Pero si el ideal de la taxatividad puede y debe ser aceptado, con las restricciones que se acaban de indicar, por lo que hace al lenguaje legislativo, las cosas son muy distintas, a mi juicio, por lo que hace a las normas constitucionales. Pues las normas constitucionales, por su vocación de duración larga, por la dificultad de su modificación, por la necesidad de generar en su torno los más amplios consensos, no deben concebirse como destinadas a excluir la deliberación, sino más bien a constituir el terreno compartido sobre el que la deliberación se lleve a cabo. Y para ello es esencial, a mi juicio, el empleo de términos vagos y valorativos o, por decirlo mejor, vagos porque valorativos. Pondré un par de ejemplos, el primero referido a la Constitución española y el segundo a la Constitución de Estados Unidos. Supongamos que el constituyente español de 1978, en lugar de prohibir, con lenguaje valorativo y, por ello, vago, las penas o tratos “inhumanos o degradantes” hubiera prohibido, caracterizándolas descriptivamente, las penas o tratos que hubiera entendido que debían considerarse como inhumanos o degradantes. ¿Alguien puede pensar que el constituyente del 78 hubiera podido llegar a reunir en un listado todas aquellas penas o tratos que una deliberación adecuada, enfrentada a los problemas que la realidad de las cosas va presentando a lo largo del tiempo, puede hacernos llegar a considerar como inhumanos o degradantes? Parece más bien que creerse capaz de anticipar en términos de propiedades descriptivas todo lo que puede llegar a ser justificadamente considerado como inhumano o degradante es una muestra de soberbia epistémica carente de toda justificación. El ejemplo americano va en el mismo sentido y es el siguiente: hoy, tras Roe vs. Wade, es doctrina constitucionalmente aceptada en Estados Unidos que el respeto a la privacidad de la mujer implica el respeto a su decisión de continuar o no con su embarazo, pero parece claro que tal cosa no formaba parte de las convicciones de quienes elaboraron y aprobaron las enmiendas de la Constitución americana que el Tribunal Supremo invocó como respaldo de dicha conclusión.
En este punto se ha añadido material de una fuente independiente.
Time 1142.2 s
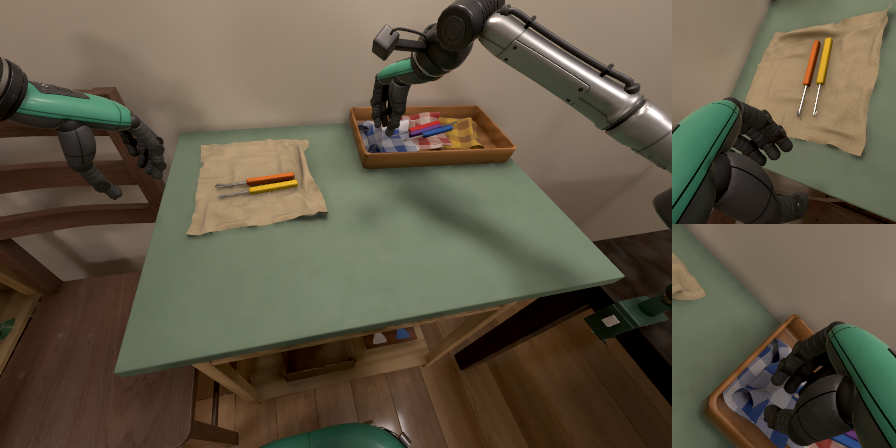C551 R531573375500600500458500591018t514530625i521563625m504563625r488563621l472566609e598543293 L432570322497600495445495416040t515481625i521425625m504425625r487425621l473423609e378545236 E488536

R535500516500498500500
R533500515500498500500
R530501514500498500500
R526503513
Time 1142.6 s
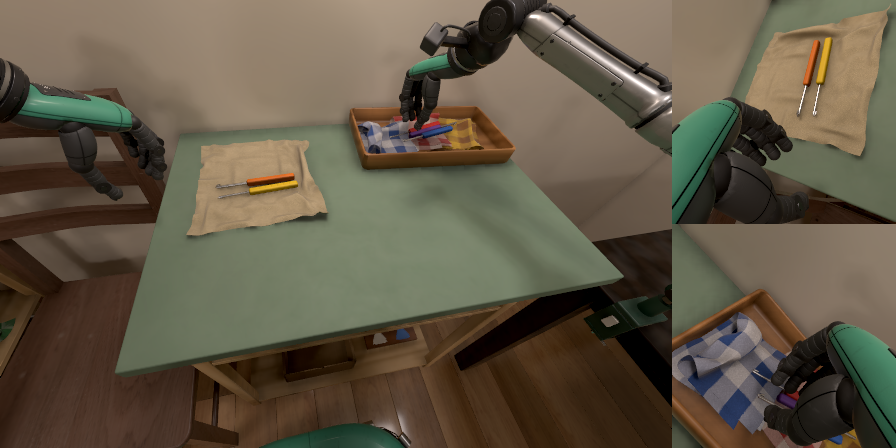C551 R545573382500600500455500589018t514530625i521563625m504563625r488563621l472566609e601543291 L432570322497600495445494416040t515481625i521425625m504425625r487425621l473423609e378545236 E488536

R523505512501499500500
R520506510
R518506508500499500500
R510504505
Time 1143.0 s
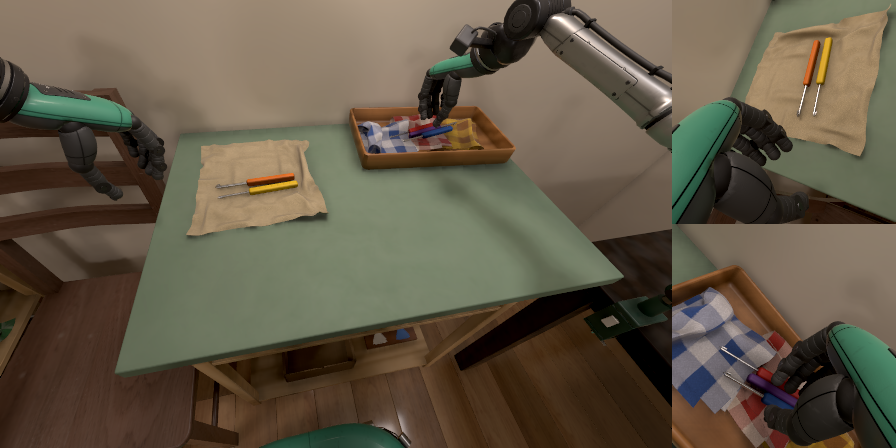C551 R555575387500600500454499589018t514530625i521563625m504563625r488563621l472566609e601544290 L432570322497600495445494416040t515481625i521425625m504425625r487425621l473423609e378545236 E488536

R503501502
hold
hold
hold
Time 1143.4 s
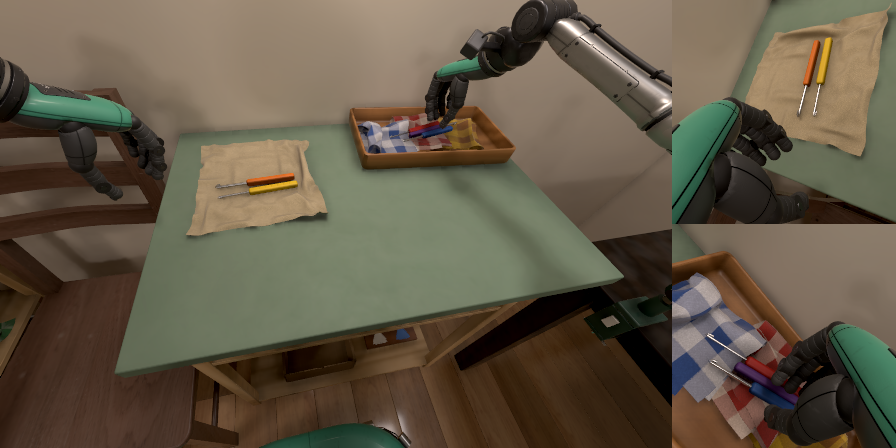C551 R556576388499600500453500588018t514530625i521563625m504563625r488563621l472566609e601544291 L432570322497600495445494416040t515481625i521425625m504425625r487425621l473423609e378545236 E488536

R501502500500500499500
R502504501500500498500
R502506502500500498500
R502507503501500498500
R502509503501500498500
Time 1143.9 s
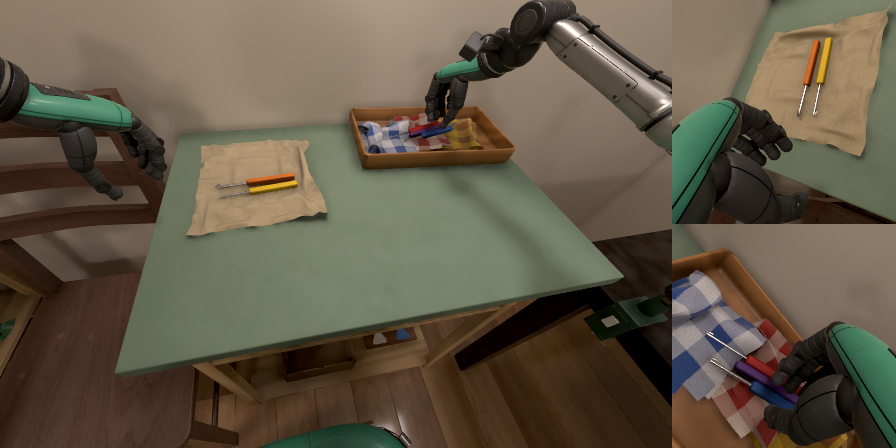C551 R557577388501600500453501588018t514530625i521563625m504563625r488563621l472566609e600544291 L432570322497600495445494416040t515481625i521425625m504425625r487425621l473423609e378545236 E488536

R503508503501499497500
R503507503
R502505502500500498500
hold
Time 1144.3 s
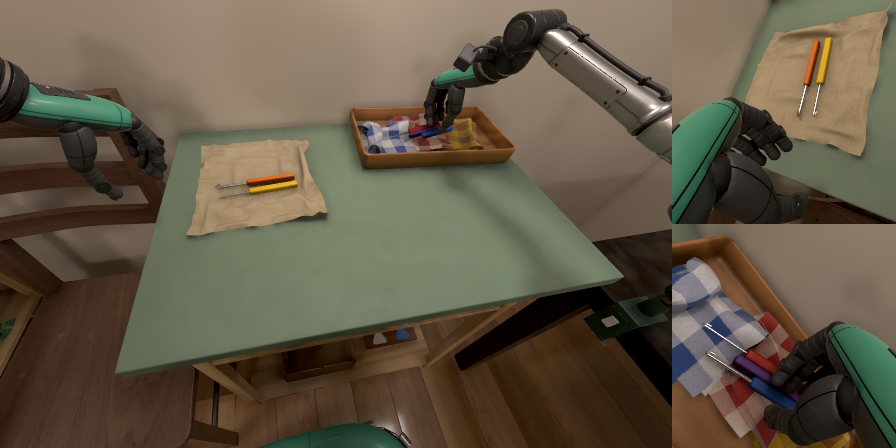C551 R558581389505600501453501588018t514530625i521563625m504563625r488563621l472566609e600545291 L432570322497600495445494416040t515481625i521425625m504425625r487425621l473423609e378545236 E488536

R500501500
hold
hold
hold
Enmiendas que pudieron operar como respaldo precisamente porque se encontraban formuladas en un lenguaje fuertemente valorativo.

2.

La segunda manifestación de unilateralismo en la obra de Ferrajoli a la que quiero referirme, guarda una relación estrecha con su manera de entender las relaciones entre Constitución y legislación: me refiero a la asimilación, por parte de Ferrajoli, de los que llama principios regulativos a las reglas jurídicas ordinarias. La denotación de la expresión “principios regulativos” coincide sustancialmente con lo que, en otras concepciones, se han llamado principios en sentido estricto. Tales normas, “principios regulativos” o “principios en sentido estricto”, presentan características propias tanto por lo que se refiere a su antecedente como por lo que se refiere a su consecuente. En cuanto a su antecedente, lo característico de los principios regulativos o en sentido estricto se halla en que los mismos no predeterminan las condiciones bajo las cuales hay una obligación concluyente de realizar la conducta ordenada en el consecuente; el antecedente del principio sólo contiene una condición analítica —que haya una oportunidad para realizar la acción ordenada en el consecuente— y su consecuente no pretende contener una obligación concluyente, sino meramente prima facie. Por otro lado, la acción ordenada en el consecuente aparece caracterizada por medio de uno de esos términos —como libertad, igualdad, no discriminación, honor, intimidad, libre desarrollo de la personalidad— que designan lo que es común llamar conceptos esencialmente controvertidos. Conceptos esencialmente controvertidos que se caracterizan por referirse a bienes de naturaleza compleja, esto es, bienes que presentan diversos aspectos que pueden relacionarse entre sí de diversas formas. Todo ello implica que para la aplicación de estos conceptos, y de los principios que los incorporan, es ineludible la elaboración de concepciones que articulen entre sí y con el conjunto, cada uno de estos aspectos del bien de que se trate, de un lado, y que establezcan, de otro, sus relaciones de prioridad con los diferentes aspectos de otros bienes a los que aluden otros conceptos esencialmente controvertidos incorporados a otros principios.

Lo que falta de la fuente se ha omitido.